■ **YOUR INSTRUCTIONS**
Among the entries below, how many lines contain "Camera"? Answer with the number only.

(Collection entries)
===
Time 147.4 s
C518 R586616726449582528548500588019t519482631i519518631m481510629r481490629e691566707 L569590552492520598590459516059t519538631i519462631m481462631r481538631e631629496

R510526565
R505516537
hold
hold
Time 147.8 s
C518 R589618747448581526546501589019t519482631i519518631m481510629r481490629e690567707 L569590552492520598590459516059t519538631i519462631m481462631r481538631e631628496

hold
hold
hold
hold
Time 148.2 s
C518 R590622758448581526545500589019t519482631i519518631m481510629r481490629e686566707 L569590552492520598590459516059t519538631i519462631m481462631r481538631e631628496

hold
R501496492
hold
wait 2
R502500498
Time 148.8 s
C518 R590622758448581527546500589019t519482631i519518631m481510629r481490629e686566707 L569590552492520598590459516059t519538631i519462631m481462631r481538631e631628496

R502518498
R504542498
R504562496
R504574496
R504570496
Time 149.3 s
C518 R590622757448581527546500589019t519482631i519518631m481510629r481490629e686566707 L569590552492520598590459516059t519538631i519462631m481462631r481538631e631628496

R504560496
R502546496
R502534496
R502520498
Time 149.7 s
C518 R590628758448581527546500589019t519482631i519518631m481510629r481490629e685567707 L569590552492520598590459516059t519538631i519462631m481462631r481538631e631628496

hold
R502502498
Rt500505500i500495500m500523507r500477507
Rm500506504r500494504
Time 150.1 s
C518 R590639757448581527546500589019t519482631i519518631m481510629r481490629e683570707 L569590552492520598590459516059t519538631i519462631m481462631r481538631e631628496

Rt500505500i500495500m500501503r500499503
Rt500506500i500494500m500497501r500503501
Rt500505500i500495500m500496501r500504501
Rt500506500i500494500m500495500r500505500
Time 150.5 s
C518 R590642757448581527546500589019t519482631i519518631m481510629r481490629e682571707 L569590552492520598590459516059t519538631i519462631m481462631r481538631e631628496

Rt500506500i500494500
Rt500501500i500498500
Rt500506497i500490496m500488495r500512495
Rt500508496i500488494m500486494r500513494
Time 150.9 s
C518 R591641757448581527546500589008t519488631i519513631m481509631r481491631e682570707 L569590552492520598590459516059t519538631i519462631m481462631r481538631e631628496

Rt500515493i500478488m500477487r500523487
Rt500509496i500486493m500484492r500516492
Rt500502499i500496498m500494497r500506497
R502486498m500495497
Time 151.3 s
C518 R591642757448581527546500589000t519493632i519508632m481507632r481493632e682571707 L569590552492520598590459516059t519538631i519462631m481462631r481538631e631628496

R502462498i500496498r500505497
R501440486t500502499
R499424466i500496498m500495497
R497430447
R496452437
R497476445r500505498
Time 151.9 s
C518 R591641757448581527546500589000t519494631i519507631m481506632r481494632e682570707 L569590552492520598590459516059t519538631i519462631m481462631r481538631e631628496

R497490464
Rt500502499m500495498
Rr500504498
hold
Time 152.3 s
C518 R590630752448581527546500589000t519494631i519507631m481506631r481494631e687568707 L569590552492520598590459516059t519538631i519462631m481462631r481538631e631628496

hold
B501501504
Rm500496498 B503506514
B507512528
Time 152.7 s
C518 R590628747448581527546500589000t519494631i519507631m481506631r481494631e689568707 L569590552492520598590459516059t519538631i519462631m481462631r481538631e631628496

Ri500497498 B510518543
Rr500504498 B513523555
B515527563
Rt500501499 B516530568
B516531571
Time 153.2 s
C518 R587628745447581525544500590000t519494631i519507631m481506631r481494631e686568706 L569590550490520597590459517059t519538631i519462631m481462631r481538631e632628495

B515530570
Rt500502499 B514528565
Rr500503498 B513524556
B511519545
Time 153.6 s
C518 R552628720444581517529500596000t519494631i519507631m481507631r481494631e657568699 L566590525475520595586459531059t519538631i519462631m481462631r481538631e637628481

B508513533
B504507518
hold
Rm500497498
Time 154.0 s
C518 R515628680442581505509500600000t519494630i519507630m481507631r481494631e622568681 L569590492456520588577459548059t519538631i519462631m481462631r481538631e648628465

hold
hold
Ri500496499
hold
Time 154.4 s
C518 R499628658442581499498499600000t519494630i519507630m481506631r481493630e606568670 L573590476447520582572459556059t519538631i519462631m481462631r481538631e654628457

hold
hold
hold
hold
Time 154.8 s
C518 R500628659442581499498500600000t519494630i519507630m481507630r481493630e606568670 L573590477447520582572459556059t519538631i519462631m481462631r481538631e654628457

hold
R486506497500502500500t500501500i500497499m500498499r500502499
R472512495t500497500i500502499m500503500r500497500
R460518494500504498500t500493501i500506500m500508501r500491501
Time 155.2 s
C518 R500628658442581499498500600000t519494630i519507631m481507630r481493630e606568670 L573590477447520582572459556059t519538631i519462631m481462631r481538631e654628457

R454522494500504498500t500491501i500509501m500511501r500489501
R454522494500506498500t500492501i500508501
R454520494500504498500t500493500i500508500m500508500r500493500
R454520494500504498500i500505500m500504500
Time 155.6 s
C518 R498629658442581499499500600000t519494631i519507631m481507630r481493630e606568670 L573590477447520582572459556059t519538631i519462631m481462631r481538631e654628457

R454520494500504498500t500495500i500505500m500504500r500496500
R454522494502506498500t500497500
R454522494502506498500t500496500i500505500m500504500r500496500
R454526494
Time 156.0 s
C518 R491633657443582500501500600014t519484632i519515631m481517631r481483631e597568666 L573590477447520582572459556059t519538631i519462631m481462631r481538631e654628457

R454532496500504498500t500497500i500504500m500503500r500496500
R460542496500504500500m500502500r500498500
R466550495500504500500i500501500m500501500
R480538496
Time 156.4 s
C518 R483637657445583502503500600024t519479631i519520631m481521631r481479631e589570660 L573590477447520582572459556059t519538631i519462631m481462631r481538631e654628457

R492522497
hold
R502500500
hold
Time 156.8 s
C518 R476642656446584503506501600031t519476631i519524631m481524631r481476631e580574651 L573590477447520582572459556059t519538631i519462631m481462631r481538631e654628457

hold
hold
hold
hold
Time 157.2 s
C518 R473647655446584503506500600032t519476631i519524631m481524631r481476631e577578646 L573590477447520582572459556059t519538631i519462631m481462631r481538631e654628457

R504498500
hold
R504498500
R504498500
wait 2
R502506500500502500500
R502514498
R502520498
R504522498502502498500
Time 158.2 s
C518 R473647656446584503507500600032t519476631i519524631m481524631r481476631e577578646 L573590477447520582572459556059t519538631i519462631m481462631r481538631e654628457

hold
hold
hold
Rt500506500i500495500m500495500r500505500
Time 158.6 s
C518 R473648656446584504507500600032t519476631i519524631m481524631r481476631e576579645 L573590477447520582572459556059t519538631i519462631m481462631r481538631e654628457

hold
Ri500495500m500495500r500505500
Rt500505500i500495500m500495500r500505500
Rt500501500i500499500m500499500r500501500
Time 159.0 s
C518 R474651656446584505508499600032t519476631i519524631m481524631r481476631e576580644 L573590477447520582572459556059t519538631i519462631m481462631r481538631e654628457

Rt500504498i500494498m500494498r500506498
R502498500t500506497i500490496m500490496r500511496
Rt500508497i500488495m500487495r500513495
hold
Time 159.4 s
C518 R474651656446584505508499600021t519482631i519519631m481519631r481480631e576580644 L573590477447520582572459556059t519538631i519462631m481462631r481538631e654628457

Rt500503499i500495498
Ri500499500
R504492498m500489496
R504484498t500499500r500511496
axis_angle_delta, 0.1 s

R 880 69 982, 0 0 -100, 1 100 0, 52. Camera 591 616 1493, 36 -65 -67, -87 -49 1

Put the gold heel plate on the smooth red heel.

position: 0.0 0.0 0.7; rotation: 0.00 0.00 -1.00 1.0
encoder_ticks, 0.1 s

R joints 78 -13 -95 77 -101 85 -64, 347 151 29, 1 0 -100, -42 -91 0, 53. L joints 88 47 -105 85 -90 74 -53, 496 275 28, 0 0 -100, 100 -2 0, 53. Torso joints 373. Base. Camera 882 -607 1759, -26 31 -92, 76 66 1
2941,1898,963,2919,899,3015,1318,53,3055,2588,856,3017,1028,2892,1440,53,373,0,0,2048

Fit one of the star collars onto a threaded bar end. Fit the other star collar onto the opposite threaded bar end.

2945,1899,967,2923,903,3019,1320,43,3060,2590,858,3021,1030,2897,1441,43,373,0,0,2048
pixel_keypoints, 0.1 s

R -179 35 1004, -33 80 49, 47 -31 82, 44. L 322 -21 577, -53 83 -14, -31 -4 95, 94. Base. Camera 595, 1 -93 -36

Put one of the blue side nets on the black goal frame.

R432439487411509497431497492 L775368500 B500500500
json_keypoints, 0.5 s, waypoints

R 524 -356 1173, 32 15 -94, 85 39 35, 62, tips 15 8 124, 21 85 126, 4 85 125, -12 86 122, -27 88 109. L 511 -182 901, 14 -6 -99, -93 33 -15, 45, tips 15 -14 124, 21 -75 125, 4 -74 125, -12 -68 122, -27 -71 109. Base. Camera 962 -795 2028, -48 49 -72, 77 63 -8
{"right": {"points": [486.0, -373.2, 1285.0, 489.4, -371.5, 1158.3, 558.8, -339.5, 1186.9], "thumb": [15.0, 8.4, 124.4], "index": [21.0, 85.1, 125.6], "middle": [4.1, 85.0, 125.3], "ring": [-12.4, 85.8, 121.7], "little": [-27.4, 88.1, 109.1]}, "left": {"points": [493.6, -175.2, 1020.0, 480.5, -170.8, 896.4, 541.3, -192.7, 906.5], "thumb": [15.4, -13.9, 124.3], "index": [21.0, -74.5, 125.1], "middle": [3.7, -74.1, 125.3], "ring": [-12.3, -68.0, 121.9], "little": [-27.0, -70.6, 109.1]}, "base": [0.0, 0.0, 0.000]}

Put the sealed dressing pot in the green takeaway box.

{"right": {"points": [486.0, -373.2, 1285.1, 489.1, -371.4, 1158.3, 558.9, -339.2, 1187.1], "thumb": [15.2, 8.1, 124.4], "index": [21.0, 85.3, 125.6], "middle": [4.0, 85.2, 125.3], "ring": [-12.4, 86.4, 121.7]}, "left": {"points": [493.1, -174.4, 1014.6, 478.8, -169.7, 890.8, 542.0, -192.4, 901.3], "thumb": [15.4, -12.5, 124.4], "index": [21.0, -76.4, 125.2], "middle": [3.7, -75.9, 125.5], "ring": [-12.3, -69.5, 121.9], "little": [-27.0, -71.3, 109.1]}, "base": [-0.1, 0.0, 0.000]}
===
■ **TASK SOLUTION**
4